1. Words Become Vectors
Each word (I, love, you) is converted into a vector. These numbers contain the word’s “vibe,” grammar, and meaning.
- x_I, x_love, x_you
2. The Three Roles (Learned from the World)
The model doesn’t just look at the raw word. It uses three “filters” (Wq, Wk, Wv)—which it perfected by reading billions of pages of text—to give each word three specialized roles:
| Role | Name | Purpose |
|---|---|---|
| Q | Query | What is this word looking for? (“you” is looking for a relationship context) |
| K | Key | What does this word offer? (“love” offers a deep emotional context) |
| V | Value | What info should it contribute? (The “reciprocal sentiment” data) |
3. Scoring the Past (The Attention Filter)

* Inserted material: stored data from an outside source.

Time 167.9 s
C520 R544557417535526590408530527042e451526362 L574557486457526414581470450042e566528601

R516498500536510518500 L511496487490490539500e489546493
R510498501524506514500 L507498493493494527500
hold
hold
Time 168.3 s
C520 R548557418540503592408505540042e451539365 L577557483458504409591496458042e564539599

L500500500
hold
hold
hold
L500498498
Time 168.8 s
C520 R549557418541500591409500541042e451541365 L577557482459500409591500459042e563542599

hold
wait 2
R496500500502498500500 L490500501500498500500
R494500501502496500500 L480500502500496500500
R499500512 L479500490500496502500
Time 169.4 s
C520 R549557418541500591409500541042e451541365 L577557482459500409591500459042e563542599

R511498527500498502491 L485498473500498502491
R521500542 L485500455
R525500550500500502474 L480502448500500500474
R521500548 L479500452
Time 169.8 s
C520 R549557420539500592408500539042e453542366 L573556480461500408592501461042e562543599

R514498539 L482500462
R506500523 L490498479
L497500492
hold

The model wants to know what comes after you. It takes the Query (Q) of the current word (“you”) and compares it to the Keys (K) of every word that came before it using a dot product:
score_I= q_you · k_I (Low match)score_love= q_you · k_love (High match!)score_you= q_you · k_you (Self-match)

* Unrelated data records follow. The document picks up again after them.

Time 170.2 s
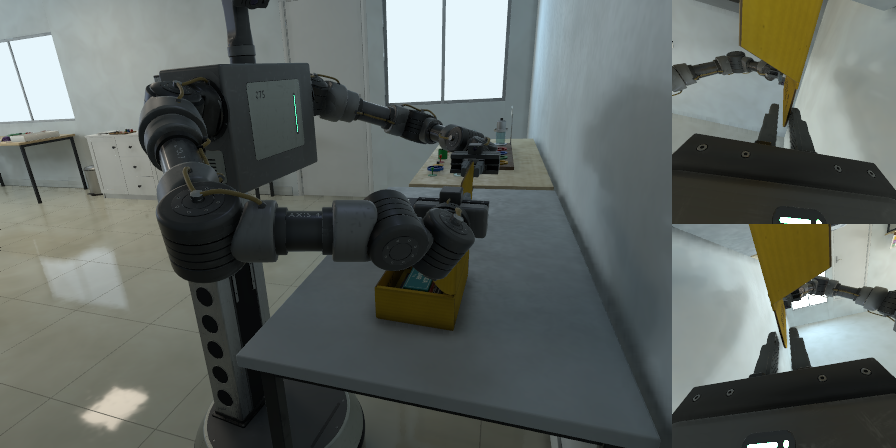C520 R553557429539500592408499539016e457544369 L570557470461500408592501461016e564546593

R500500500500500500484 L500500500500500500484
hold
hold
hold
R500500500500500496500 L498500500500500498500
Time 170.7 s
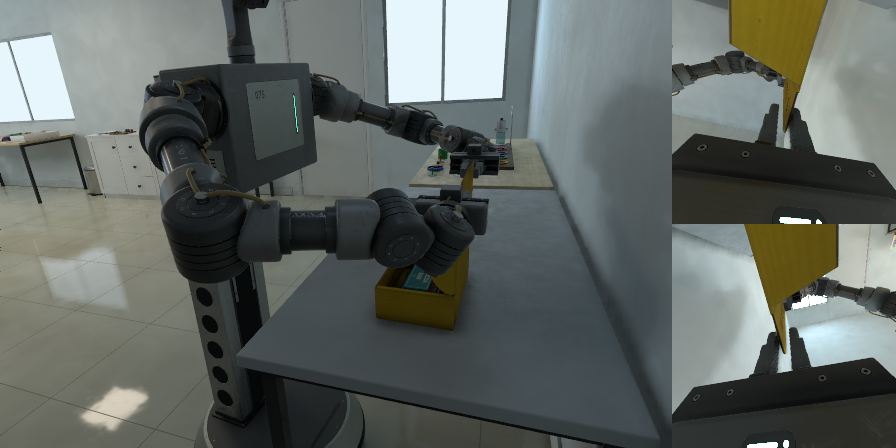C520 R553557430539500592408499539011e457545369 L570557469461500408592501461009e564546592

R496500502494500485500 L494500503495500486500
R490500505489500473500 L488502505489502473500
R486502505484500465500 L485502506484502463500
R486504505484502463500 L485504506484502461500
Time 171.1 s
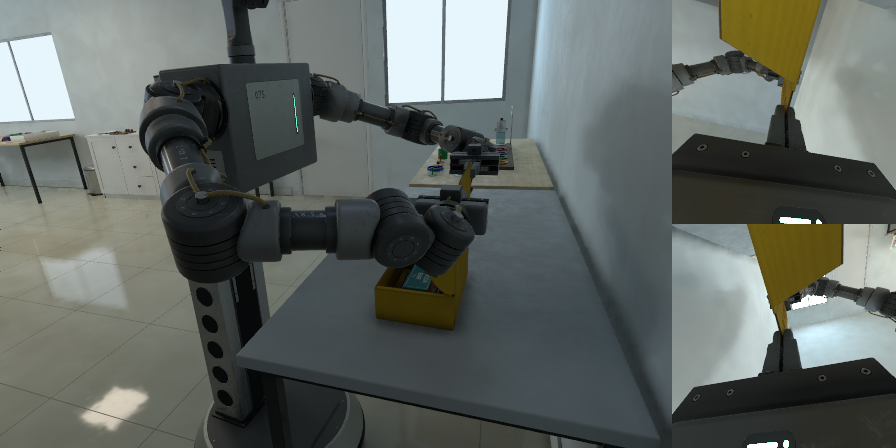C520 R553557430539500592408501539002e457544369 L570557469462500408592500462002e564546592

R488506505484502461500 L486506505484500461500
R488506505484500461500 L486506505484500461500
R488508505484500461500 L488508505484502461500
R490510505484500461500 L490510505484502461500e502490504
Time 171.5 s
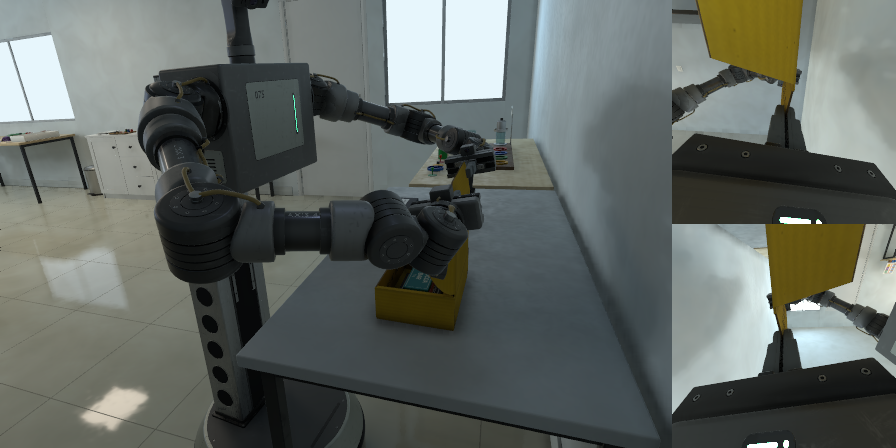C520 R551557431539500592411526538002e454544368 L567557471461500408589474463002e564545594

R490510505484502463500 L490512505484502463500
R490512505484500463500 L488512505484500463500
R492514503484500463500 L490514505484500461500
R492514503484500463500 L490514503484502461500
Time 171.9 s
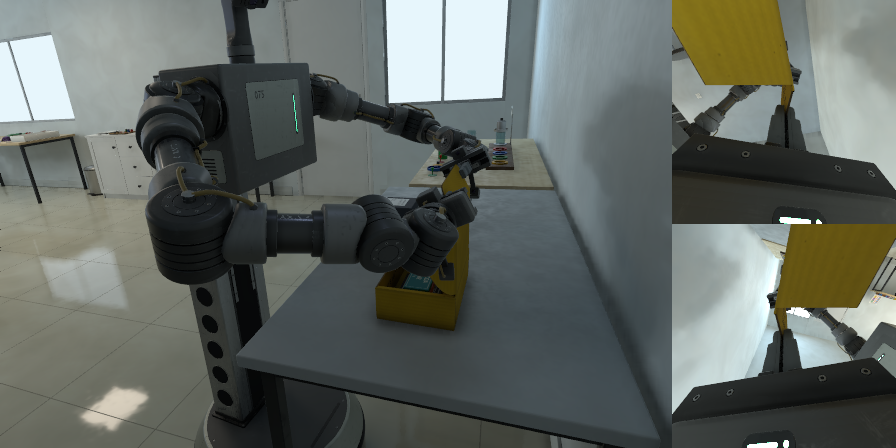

The Big Idea: Because the model has learned how English works, it knows that the “Query” for the word “you” should be highly attracted to the “Key” for the word “love.”
4. The Weighted Blend
The model uses Softmax to turn those scores into weights. It then uses those weights to “mix” the Value (V) vectors together to create a Context Vector: Wv learns a “keep the useful parts” filter so the blend mostly carries what matters for next-word prediction.
score_I = q_you · k_I
score_love = q_you · k_love
score_you = q_you · k_you
w_I, w_love, w_you = softmax([score_I, score_love, score_you])
context = w_I * v_I + w_love * v_love + w_you * v_you
This creates a new, single vector that represents the “vibe” of the whole sequence: “Positive emotion directed at the listener.”
5. Scoring the Dictionary
Now, the model needs to pick a new word. It compares this “vibe” (Context Vector) against its entire dictionary of 50,000+ words. It is looking for a word whose “identity” (embedding) matches this specific context.
score("too")= Context · embedding_too –> Very Highscore("chair")= Context · embedding_chair –> Very Low
6. The Final Choice
Finally, the model turns these dictionary scores into probabilities:
- too: 92%
- back: 5%
- database: 0.0001%
The model samples from these percentages and prints “too”.
Summary
- Transform: Turn words into Q, K, and V based on “wisdom” learned during training.
- Match: Compare the current Query to past Keys to see what matters most.
- Blend: Use those match scores to create a weighted “Context Vector.”
- Predict: Find the word in the dictionary that best aligns with that Context Vector.